While the world seemingly becomes more casually dressed by the day; there are certain industries that follow a stricter dress code – the last bastions of a tailor’s dreams. You almost never encounter lawyers or financial service professionals without their corporate ‘uniforms’ of suit and tie, and certainly clothing choices dictate the direction of one industry in particular – the fashion industry.
‘The fashion industry in a product of the modern age,’ as referenced in Wikipedia, ‘since prior to the 19th century most clothing was custom made.’ The rise of new technologies in the 20th century, most notably, the sewing machine, made it possible to mass produce clothing in standard sizes at fixed prices. ‘Although the fashion industry developed first in Europe and America, as of 2015 it is an international and highly globalized industry;’ making it even more imperative that firms incorporate the latest technology has to offer to provide a competitive edge – such as HR Shared Services Solutions.
Success in the fashion industry means acquiring top talent since their designs and creative output are the engine that drives these firms. And as Helena Pike writes in her column ‘Fashion Companies Need to Rethink Their HR Function’ as posted on businessoffashion.com, “Fashion’s ‘race for talent’ continues. In an industry where success depends on a company’s creative output and design talent, personnel are powerful advantage. And yet, Human Resources — the department responsible for recruiting, developing and retaining that talent — is not enough of a priority within a fashion business.”
The talent gap was identified as the greatest challenge businesses in the fashion industry will face over the next decade in a 2014 report by The Boston Consulting Group (BCG) and The Business of Fashion on fashion and luxury brands’ race for talent. “Fully fifty percent of the 60 global fashion and luxury companies surveyed believed they lacked access to the best creative talent, while 67 percent said it was impossible or very difficult to find top-notch creative directors,” according to the report.

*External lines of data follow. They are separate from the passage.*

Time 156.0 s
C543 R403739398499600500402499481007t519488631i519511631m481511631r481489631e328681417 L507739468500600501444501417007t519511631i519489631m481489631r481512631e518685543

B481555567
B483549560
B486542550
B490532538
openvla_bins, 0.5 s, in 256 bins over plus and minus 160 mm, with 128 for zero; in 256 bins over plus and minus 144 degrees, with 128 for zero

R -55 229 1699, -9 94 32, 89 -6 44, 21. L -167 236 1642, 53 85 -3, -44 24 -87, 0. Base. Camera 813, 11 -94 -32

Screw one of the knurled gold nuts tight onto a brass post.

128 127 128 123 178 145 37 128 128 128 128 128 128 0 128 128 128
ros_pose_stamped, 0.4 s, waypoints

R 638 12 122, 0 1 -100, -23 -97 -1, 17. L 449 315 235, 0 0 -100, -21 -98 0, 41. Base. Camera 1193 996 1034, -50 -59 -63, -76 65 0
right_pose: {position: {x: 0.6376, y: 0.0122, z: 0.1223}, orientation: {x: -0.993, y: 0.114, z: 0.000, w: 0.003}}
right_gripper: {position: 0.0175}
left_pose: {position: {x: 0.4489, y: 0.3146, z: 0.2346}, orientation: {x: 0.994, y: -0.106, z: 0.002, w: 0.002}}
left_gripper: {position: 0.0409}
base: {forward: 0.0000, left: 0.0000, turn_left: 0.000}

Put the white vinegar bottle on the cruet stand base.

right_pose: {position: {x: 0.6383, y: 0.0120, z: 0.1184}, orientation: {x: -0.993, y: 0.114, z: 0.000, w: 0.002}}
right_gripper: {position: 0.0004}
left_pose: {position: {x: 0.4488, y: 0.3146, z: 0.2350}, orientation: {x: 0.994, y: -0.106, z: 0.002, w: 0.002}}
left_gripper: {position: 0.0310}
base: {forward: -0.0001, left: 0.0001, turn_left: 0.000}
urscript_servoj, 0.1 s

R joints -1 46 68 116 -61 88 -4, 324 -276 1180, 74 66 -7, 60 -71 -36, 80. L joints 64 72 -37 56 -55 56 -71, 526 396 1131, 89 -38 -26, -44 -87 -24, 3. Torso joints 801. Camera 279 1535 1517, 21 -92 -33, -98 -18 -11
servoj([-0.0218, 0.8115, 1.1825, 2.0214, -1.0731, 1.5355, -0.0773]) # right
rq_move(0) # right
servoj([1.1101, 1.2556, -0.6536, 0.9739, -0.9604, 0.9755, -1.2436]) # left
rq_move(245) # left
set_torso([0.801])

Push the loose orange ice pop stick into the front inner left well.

Stressing the strategic importance of HR in the industry, Pike notes, “while most fashion companies are lagging behind in the “race for talent,” a few are getting ahead by investing in innovative HR strategies.” Case in point, Andy Dunn, the co-founder and chief executive of Bonobos, a menswear e-commerce company, looks to the technology sector for ‘inspiration to improve his business’ employee engagement and working culture.’ As Pike writes, “Indeed, technology is widely regarded as the industry with the most forward-thinking approach to human capital.”
“What we try to do is build a Netflix-like culture on recruitment, and what I mean by that is being really aggressive about the recruitment,” says Dunn. His HR team places a heavy emphasis on feedback from multiple members of the Bonobos community, using specially designed technology to allow current employees to feed back detailed comments on their potential colleagues.
“I think it’s comical how little time is invested traditionally in the mutual evaluation of a job… getting it wrong for both the employee and the company is a major problem, because it tends to take you at least half a year to figure out that it’s not going well. A more rigorous recruitment strategy, results in employees who are better qualified, more enthusiastic and, crucially, more loyal, because they’ve worked harder to get there.”